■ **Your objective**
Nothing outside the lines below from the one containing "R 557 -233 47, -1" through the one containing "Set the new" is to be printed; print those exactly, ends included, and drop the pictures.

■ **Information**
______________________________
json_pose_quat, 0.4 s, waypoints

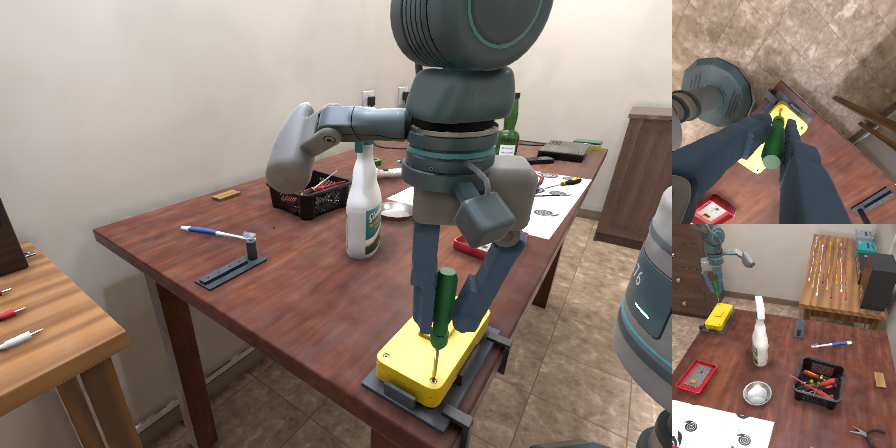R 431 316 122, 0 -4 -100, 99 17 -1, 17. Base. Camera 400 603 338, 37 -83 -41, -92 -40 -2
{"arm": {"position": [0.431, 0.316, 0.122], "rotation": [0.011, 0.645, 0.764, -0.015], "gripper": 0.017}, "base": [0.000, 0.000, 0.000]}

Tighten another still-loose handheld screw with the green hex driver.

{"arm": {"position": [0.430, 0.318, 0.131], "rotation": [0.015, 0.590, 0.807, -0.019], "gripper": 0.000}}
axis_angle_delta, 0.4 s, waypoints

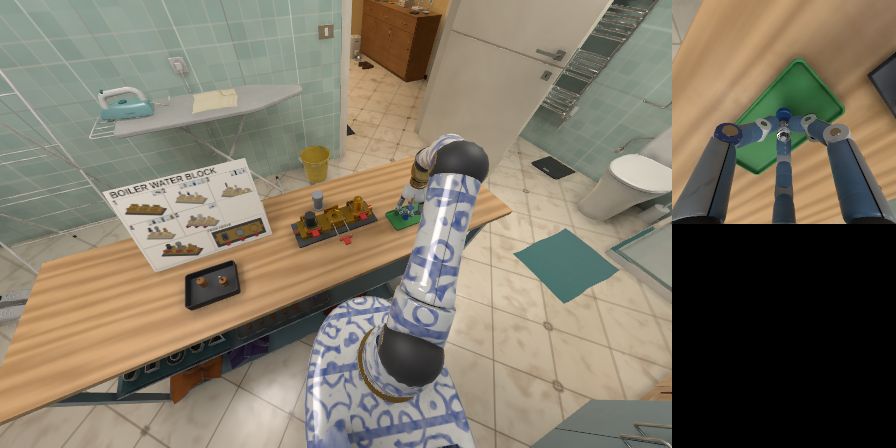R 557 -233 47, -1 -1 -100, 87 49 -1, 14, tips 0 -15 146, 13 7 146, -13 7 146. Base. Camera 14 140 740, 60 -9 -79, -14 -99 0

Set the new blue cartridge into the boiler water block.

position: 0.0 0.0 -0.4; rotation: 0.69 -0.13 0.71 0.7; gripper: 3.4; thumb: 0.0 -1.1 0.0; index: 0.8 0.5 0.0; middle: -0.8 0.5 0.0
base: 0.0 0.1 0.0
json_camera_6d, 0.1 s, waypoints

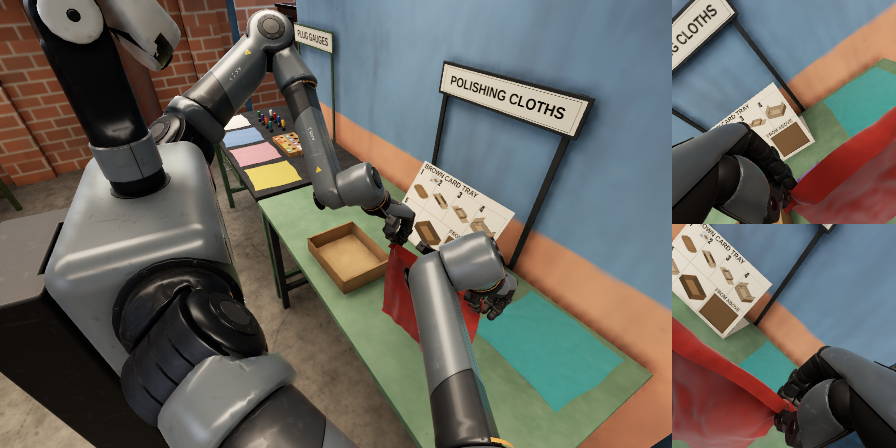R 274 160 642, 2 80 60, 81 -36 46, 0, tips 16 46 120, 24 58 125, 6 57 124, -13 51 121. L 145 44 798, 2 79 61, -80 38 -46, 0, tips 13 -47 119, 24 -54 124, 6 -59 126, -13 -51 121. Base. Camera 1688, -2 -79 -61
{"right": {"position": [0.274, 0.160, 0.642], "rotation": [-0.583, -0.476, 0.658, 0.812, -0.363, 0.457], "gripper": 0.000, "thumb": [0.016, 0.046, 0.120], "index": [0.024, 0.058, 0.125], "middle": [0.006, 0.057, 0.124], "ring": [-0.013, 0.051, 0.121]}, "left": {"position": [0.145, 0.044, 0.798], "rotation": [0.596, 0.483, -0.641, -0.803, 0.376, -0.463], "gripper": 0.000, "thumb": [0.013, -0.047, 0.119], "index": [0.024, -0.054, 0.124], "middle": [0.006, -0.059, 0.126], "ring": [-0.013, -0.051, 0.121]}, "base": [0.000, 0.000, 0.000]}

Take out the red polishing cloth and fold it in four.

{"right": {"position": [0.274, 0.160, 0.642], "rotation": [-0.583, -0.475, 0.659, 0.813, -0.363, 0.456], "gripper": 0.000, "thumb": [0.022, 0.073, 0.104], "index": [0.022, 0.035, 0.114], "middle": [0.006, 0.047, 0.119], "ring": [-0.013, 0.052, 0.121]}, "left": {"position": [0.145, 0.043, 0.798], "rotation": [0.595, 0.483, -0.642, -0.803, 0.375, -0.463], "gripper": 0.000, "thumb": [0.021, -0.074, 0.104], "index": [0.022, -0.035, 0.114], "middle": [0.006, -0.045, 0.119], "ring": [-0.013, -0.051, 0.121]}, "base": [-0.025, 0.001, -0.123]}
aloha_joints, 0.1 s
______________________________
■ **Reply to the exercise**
R 557 -233 47, -1 -1 -100, 87 49 -1, 14, tips 0 -15 146, 13 7 146, -13 7 146. Base. Camera 14 140 740, 60 -9 -79, -14 -99 0

Set the new blue cartridge into the boiler water block.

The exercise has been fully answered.